I am doing my first RNA-seq for Drosophila melanogaster (I normally deal with human or mouse data). It turns out there are a lot of fly genes that have identical coordinates as other genes. In other words, the same location has multiple genes assigned to it.

If there are multiple genes that have the same exact coordinates, they should have the same FPKM values. However, running Cuffdiff using a GTF like that does not yield the same values for all genes.

Is there a way to force Cuffdiff to assign the same values to all overlapping genes? I could not find any arguments that may do that. Is there a proper way of dealing with such situations? Do I need to optimize the GTF file? I use the one from iGenomes, which is endorsed by Cufflinks, so it seems like it should be fine.

Hi,

The FPKM values for the genes are a sum of the FPKM values found for transcripts of that gene... so I guess you could expect differing values come from the difference in transcripts and the reads/fragments covering them.

To test I would look at the transcripts FPKM values for each gene that have the same loci.

Quote:

Originally Posted by davidblaney (Post 121030)

The FPKM values for the genes are a sum of the FPKM values found for transcripts of that gene... so I guess you could expect differing values come from the difference in transcripts and the reads/fragments covering them.
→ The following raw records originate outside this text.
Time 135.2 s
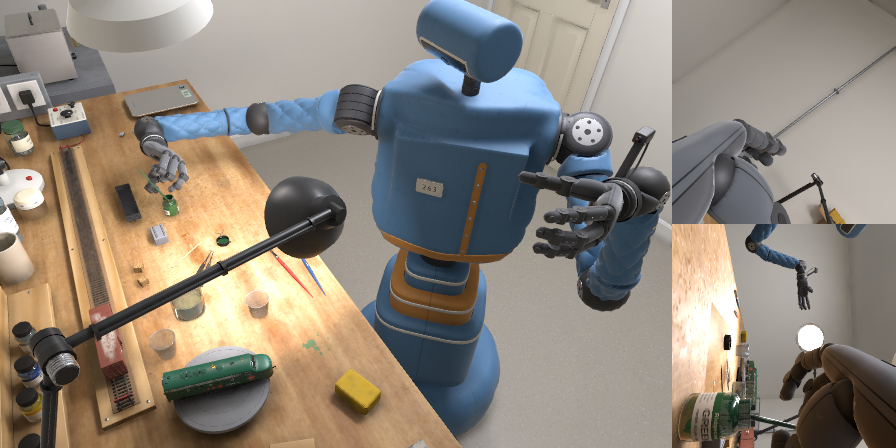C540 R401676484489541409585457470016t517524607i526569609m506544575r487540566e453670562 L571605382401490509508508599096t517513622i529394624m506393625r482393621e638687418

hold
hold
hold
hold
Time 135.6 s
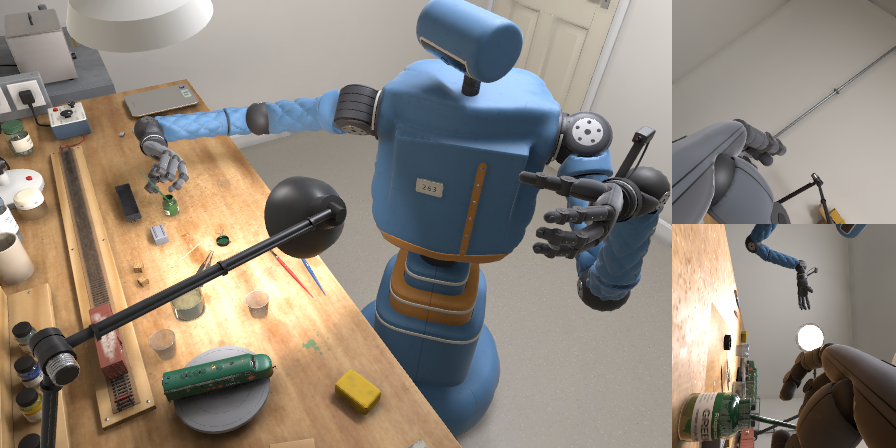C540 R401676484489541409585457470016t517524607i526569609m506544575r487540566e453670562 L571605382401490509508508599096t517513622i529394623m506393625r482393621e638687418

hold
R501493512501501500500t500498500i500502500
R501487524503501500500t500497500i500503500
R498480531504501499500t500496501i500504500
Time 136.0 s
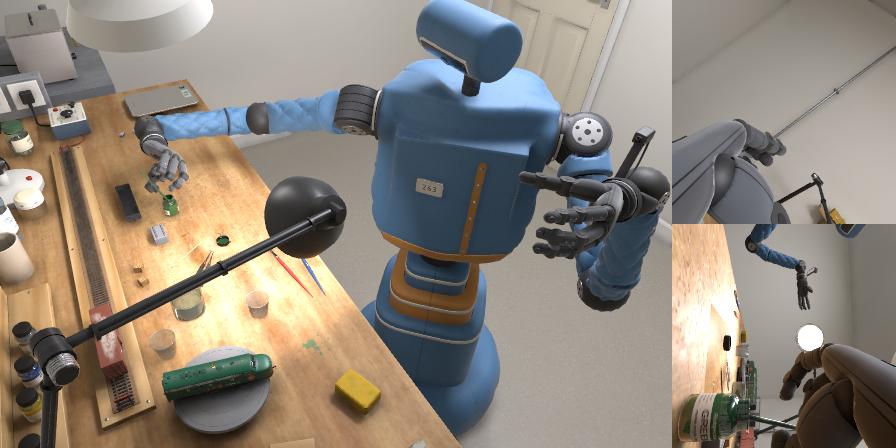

To test I would look at the transcripts FPKM values for each gene that have the same loci.

The FPKM values for multiple transcripts with identical coordinates are very different. Additonally, they can even be called significantly different between two samples and in different directions.
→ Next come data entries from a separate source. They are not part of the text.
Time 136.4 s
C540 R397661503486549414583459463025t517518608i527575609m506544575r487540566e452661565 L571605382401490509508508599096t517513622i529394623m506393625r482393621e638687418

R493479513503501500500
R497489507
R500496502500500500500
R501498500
I stopped using cufflinks/cuffdiff 3 months ago as the latest version was producing implausible results. I would recommend using tophat2 + htseq-count + edgeR (or DESeq). I based my workflow on this nice tutorial: http://www-huber.embl.de/pub/pdf/nprot.2013.099.pdf

I agree with feralBiologist, but would switch to featureCounts instead of HTSeq-count for performance reasons (can be run multithreaded and does not require resorted SAM file).

Quote:

Originally Posted by rboettcher (Post 121135)
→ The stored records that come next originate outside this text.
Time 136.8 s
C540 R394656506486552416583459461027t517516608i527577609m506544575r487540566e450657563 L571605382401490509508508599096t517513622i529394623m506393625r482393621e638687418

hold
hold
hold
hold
I agree with feralBiologist, but would switch to featureCounts instead of HTSeq-count for performance reasons (can be run multithreaded and does not require resorted SAM file).

Thanks for this suggestion. Have you checked whether HTSeq-count and featureCounts produce the same results? HTSeq-count supports certain counting models. Basically, the main issue is how to count reads that hit overlapping genes. I chose HTSeq-count because it is written by the author of DESeq and in the above paper has been "approved" also by the authors of edgeR. If featureCounts produces the same results than the switch would be painless but if there are differences than you need to look into the details.

EDIT: I realised that featureCounts is written by the authors of edgeR so it shall be straight-forward to substitute HTSeq-count. Thanks again to rboettcher.

Quote:

Originally Posted by feralBiologist (Post 121139)

I suggest to have a look a their manuscript on arXiv where the authors made such as comparison. From my experience both tools produce similar results, see http://arxiv.org/abs/1305.3347

EDIT: another nice feature is that fC outputs gene length, so computation of RPKM is straight forward.

I am going to try these new methods out, thanks.